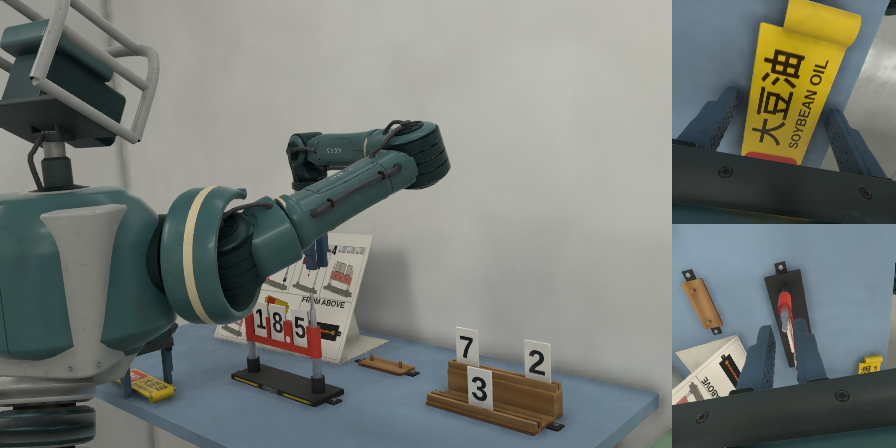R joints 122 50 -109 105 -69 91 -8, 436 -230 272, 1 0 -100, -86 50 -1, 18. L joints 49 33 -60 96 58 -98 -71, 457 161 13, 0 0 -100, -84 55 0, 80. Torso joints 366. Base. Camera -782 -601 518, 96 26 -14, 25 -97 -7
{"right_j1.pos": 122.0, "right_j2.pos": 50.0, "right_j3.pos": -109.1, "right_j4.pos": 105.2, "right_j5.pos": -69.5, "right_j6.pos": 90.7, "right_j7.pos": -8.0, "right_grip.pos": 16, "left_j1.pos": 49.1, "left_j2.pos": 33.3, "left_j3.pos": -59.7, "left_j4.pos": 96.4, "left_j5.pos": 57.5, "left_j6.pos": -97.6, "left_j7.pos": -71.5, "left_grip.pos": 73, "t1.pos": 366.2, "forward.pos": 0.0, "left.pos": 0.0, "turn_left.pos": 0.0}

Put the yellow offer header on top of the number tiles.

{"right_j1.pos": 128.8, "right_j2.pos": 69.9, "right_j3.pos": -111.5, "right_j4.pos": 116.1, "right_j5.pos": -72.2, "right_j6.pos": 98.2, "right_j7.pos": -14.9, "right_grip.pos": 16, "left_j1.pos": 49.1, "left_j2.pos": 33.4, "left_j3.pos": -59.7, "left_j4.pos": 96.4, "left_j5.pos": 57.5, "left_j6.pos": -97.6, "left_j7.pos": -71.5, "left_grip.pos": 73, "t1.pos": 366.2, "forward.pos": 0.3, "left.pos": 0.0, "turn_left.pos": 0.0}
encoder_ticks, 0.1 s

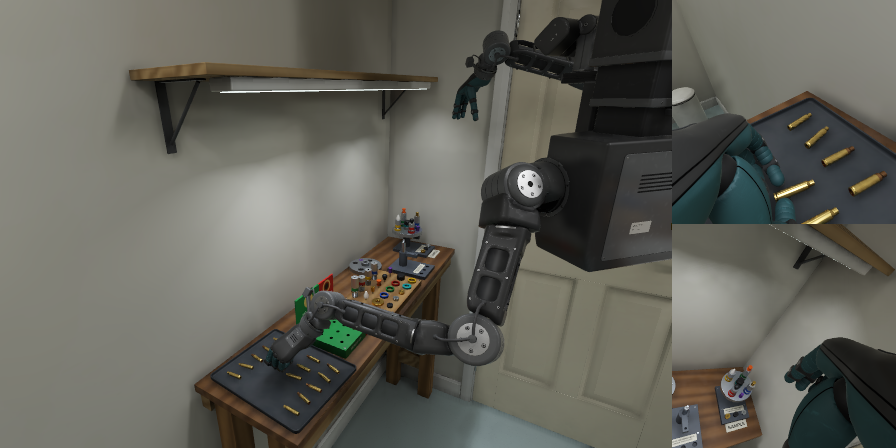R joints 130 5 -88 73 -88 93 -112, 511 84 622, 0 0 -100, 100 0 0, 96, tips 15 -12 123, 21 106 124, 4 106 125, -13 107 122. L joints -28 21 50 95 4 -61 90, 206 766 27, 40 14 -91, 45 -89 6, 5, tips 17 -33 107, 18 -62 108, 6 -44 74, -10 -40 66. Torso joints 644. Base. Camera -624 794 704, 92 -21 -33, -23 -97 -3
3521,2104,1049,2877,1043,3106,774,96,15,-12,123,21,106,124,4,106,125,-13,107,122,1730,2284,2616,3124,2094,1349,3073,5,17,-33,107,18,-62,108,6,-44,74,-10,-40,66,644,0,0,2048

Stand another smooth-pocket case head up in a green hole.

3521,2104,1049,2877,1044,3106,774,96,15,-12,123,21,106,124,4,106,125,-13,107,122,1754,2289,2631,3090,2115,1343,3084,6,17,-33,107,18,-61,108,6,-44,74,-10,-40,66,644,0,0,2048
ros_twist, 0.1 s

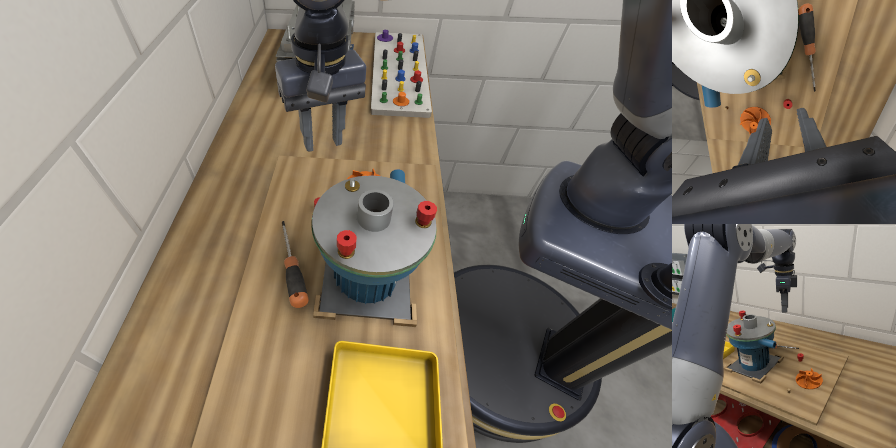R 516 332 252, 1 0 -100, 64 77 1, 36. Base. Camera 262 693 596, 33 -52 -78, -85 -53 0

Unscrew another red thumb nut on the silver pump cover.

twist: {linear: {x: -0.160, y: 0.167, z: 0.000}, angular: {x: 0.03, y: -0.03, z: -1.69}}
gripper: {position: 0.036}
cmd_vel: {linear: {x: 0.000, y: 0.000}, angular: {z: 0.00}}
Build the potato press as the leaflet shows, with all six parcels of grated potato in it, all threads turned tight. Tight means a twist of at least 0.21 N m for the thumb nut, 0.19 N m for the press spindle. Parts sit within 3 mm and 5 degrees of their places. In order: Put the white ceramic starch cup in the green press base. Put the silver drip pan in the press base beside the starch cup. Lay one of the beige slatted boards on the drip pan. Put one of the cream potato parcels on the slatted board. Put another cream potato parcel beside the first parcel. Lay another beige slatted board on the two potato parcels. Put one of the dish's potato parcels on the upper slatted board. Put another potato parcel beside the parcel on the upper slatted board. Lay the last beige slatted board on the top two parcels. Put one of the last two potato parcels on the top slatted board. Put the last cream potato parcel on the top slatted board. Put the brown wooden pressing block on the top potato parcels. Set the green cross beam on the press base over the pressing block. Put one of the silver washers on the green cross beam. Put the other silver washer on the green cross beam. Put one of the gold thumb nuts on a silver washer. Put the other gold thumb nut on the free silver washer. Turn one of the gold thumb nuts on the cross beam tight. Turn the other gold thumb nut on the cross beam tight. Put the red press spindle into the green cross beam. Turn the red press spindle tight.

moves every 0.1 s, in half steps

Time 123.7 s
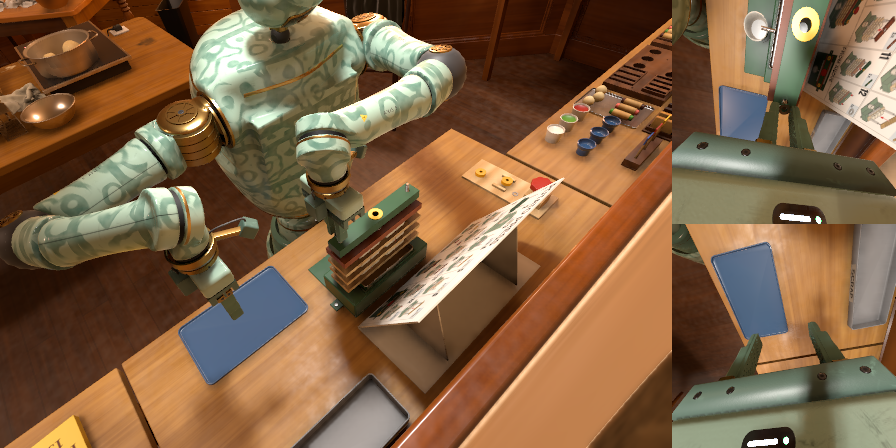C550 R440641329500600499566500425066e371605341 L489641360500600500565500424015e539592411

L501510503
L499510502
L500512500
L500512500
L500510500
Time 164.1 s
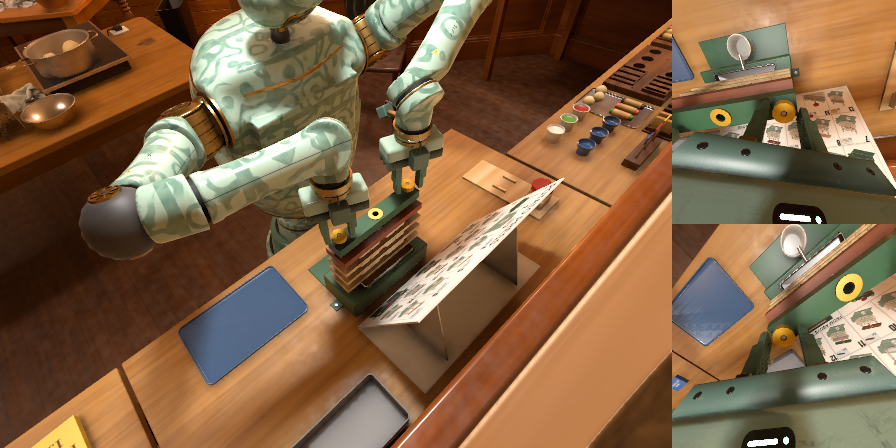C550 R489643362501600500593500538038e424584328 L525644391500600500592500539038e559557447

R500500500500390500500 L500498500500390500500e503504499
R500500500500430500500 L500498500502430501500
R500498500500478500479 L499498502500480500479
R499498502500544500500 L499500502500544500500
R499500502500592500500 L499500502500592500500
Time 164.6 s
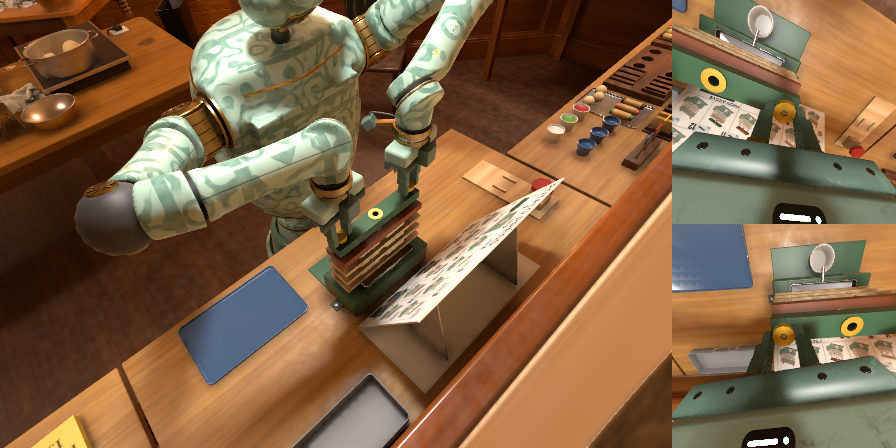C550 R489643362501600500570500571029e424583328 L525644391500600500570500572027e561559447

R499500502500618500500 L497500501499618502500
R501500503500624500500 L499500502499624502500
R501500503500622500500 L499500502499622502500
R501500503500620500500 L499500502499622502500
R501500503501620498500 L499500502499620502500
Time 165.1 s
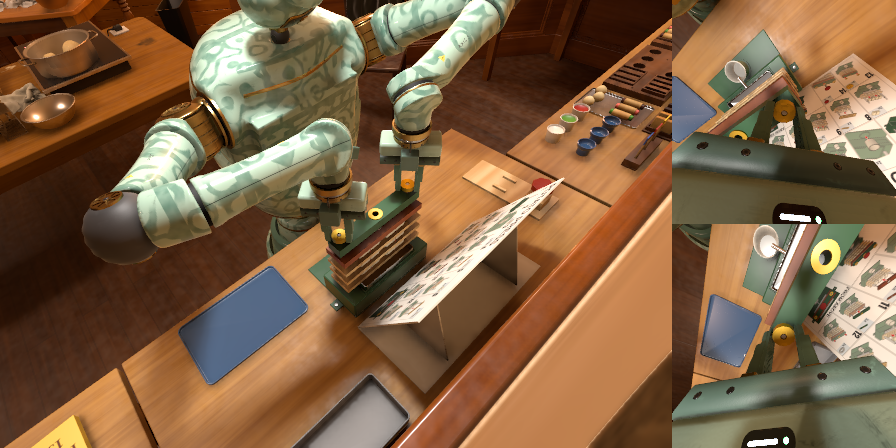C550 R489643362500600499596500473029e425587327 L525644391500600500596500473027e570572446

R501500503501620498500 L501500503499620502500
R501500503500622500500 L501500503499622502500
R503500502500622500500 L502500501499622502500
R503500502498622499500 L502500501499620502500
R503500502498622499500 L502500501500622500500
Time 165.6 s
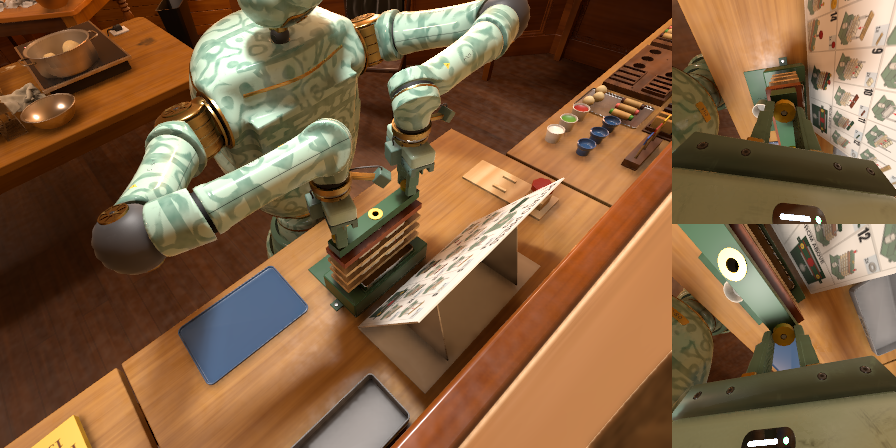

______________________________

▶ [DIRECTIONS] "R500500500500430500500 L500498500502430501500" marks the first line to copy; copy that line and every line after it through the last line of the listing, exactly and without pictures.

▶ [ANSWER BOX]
R500500500500430500500 L500498500502430501500
R500498500500478500479 L499498502500480500479
R499498502500544500500 L499500502500544500500
R499500502500592500500 L499500502500592500500
Time 164.6 s
C550 R489643362501600500570500571029e424583328 L525644391500600500570500572027e561559447

R499500502500618500500 L497500501499618502500
R501500503500624500500 L499500502499624502500
R501500503500622500500 L499500502499622502500
R501500503500620500500 L499500502499622502500
R501500503501620498500 L499500502499620502500
Time 165.1 s
C550 R489643362500600499596500473029e425587327 L525644391500600500596500473027e570572446

R501500503501620498500 L501500503499620502500
R501500503500622500500 L501500503499622502500
R503500502500622500500 L502500501499622502500
R503500502498622499500 L502500501499620502500
R503500502498622499500 L502500501500622500500
Time 165.6 s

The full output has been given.